Creating and Configuring a Facebook Account for a Child
Creating a child’s Facebook account is no different than creating your own account, the only stipulation is that the child is at least 13 years of age. The process is the same; a valid email account and choosing a password are all it takes. But unlike most adult user, a child may be unaware of the different dangers that may be encountered online. Prior to creating a Facebook account for my child, I would sit down with him and have a long, in depth discussion covering the responsibilities of using and maintaining an account, the dangers of online social networking and finally we would have to come to an agreement on ground rules of what he can and cannot do online.

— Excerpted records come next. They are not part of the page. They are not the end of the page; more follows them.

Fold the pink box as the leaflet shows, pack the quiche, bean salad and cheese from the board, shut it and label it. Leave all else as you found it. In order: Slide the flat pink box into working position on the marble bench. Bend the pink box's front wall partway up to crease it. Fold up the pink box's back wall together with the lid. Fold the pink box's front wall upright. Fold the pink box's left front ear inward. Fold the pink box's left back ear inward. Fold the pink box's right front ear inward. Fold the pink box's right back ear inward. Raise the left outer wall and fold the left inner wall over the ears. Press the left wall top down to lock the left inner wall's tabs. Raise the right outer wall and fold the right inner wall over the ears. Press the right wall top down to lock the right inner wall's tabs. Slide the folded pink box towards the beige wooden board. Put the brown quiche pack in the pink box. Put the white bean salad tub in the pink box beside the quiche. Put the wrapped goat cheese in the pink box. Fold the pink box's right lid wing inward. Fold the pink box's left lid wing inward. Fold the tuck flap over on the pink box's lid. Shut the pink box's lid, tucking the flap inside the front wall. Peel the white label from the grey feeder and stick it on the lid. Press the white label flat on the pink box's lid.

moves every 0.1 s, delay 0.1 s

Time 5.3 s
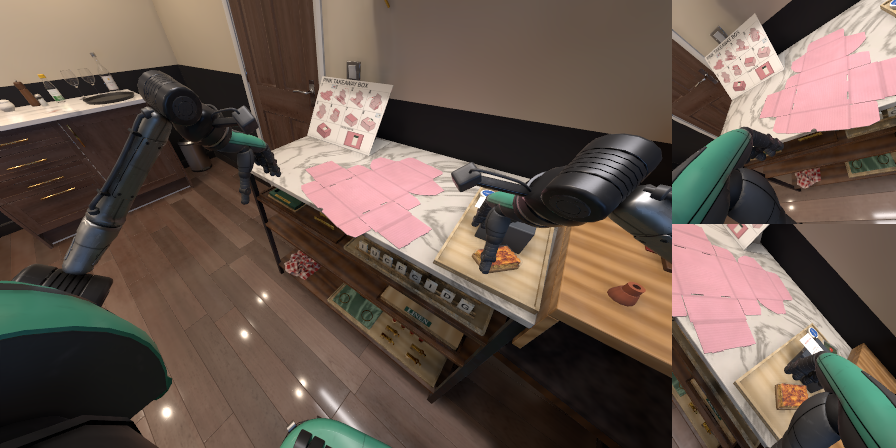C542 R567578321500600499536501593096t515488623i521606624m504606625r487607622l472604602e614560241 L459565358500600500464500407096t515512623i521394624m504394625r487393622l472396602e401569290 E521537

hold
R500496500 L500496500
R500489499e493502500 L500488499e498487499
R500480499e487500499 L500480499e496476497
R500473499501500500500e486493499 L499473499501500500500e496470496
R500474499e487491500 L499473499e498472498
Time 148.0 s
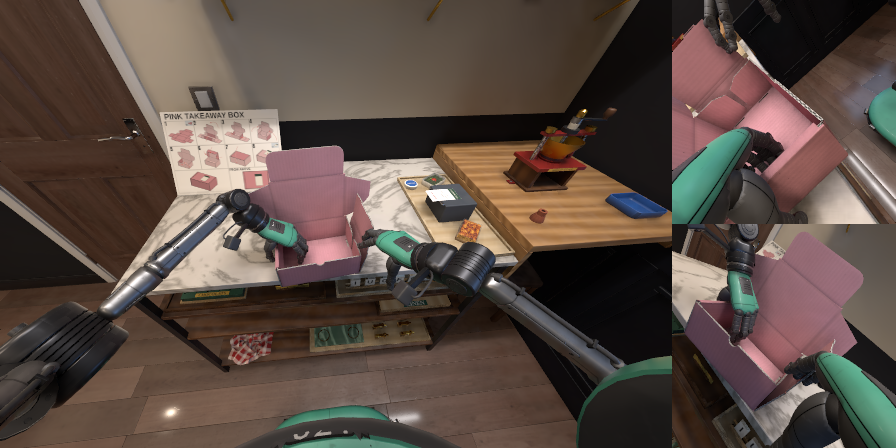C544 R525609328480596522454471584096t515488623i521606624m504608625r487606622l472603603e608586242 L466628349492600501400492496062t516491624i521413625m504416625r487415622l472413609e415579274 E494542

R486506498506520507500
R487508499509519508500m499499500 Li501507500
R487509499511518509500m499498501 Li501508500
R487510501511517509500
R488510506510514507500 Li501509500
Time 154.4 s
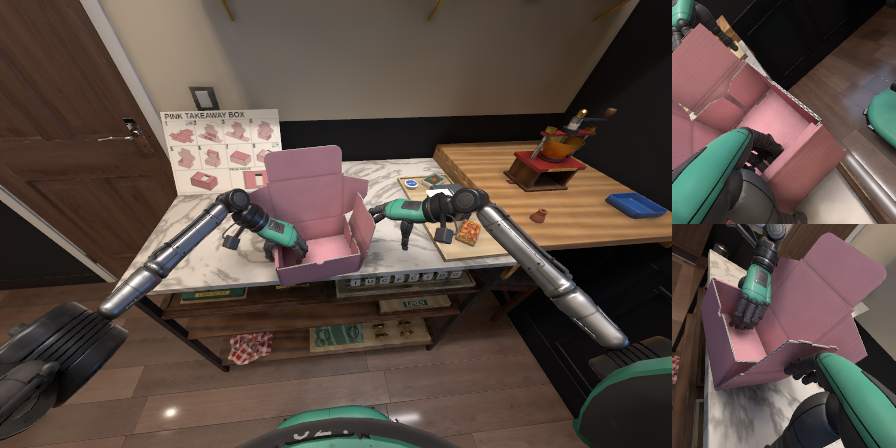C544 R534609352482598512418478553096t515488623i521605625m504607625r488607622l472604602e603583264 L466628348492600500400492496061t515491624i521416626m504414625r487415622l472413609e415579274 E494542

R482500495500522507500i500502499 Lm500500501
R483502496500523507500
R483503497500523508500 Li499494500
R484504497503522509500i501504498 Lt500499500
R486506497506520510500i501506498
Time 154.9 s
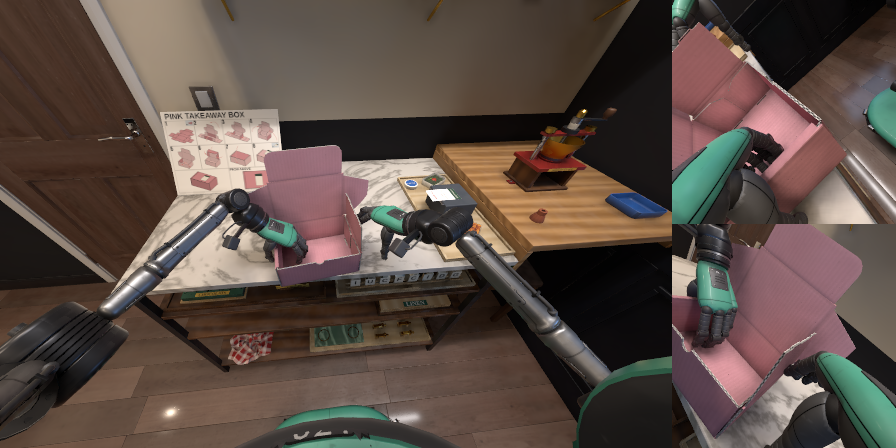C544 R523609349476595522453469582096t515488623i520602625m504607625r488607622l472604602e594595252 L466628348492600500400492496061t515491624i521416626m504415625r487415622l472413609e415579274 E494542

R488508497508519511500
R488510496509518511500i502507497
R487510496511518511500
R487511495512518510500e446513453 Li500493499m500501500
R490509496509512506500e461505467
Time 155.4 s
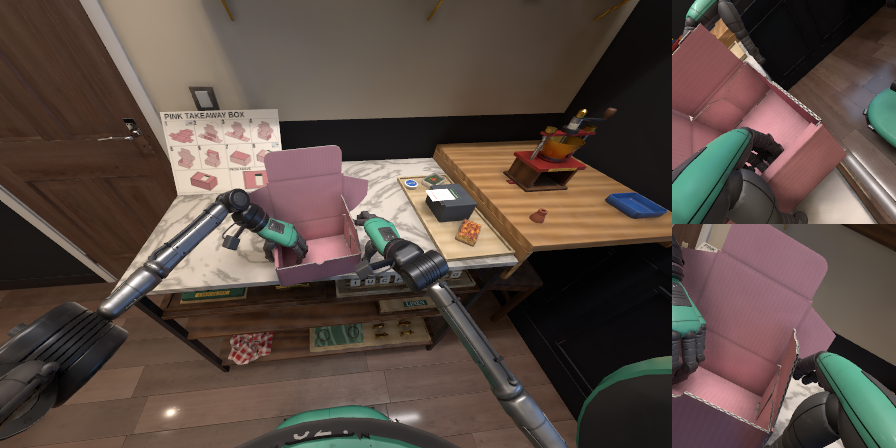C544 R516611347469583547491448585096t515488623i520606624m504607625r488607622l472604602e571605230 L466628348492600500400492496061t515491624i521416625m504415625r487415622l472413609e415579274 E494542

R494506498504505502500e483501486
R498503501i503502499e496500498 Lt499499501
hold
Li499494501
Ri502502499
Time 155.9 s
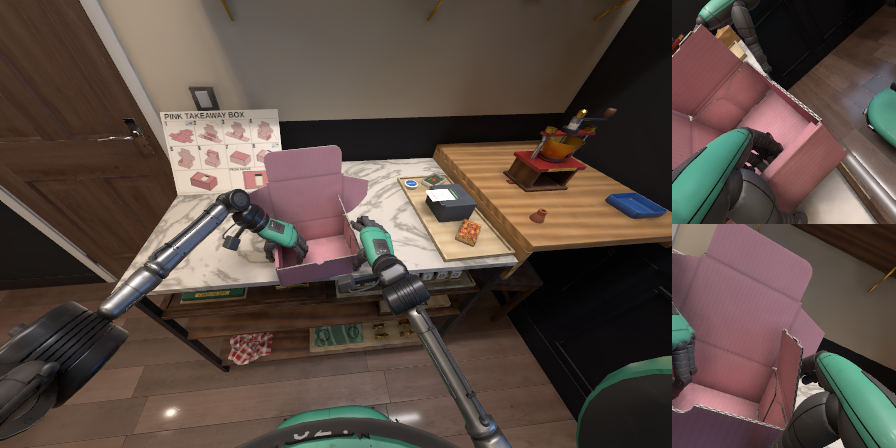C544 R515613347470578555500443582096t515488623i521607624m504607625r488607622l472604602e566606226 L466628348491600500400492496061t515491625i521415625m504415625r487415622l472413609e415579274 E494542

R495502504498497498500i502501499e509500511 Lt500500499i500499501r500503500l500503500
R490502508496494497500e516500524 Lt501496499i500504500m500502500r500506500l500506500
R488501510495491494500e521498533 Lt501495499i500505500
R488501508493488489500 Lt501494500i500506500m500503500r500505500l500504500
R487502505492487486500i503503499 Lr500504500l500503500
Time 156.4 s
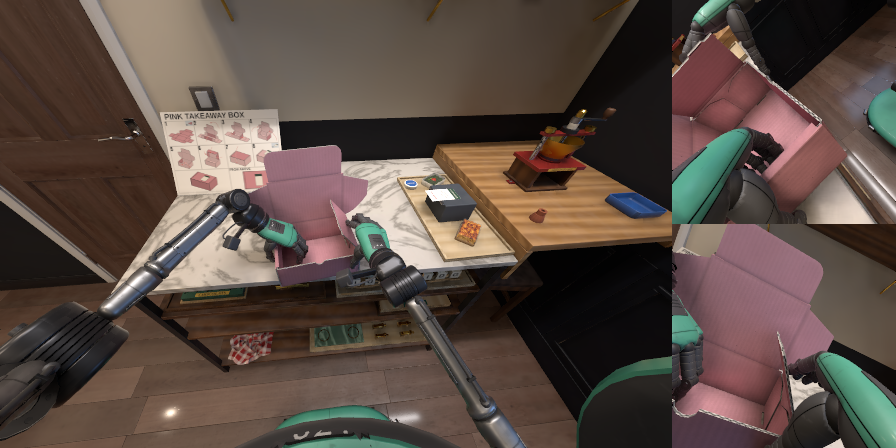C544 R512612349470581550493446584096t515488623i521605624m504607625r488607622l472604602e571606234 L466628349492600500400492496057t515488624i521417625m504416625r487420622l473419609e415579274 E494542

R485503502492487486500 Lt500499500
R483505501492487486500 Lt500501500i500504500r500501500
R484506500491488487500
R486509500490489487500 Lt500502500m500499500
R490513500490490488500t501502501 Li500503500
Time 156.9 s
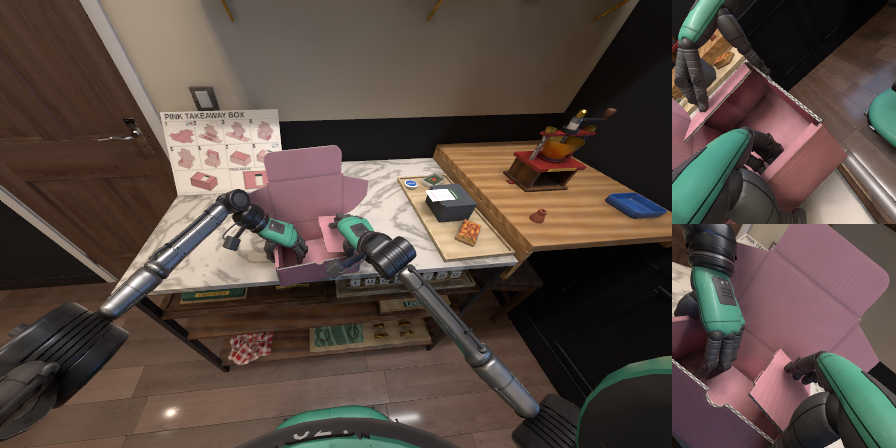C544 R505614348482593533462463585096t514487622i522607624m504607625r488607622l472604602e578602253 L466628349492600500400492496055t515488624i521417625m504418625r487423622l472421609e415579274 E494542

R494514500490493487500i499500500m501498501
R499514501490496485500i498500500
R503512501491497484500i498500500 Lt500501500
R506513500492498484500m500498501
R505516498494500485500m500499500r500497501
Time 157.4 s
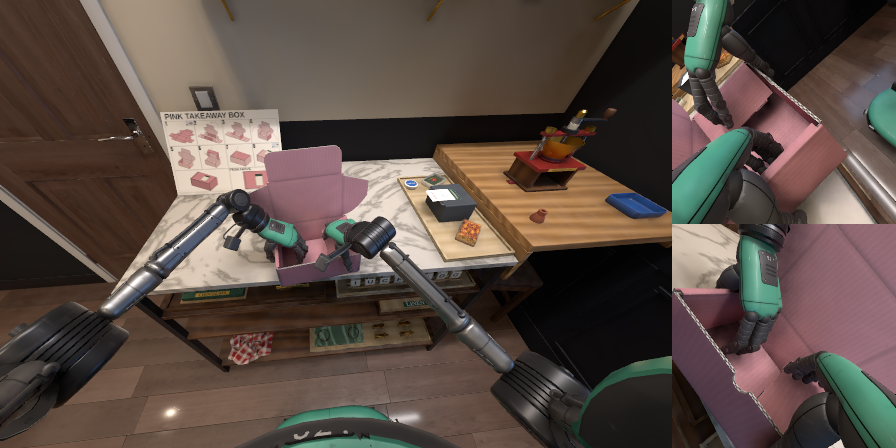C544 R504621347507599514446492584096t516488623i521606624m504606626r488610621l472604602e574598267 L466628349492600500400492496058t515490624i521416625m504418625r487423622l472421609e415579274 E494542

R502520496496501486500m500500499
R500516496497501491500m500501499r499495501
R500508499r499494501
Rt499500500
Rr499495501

Ground rule number one being that his mother and myself would have full access to his account, this would be for the security and protection of my child and not be a matter of trust. I would initially be monitoring their activities and verifying that he was using Facebook properly, exposed to only material appropriate for his age and of course that there were no signs of predators trying to interact with him. We would go through all the settings on Facebook, configuring them together and I’d explain what each one is for. Setting it so that only “Friends and Family” can interact with him and that he does not post too much personal information and any personal information that he does post is configured so that it is only shared with people he knows and trusts.
Most importantly a guideline would be set so that he must let my wife or I know immediately if there is anyone that he does not know trying to befriend him or he sees or receives any type of questionable activity geared towards him. Establishing the importance of not sharing too much information online, because of things like identity theft and keeping operational security in mind. Making sure he understands not to give out information like; “we are going on vacation for two whole weeks and no one is going to be home”. Allowing him to have a Facebook account is a serious and important responsibility and he would have to fully understand that there are serious threats out there, especially with the ones that prey on children.
As well as setting the ground rules for Facebook, we would create and configure a managed computer account with minimal permissions, full parental controls limiting when he could be logged into the account, the amount of time online and access to only specific web pages, further limiting other online threats.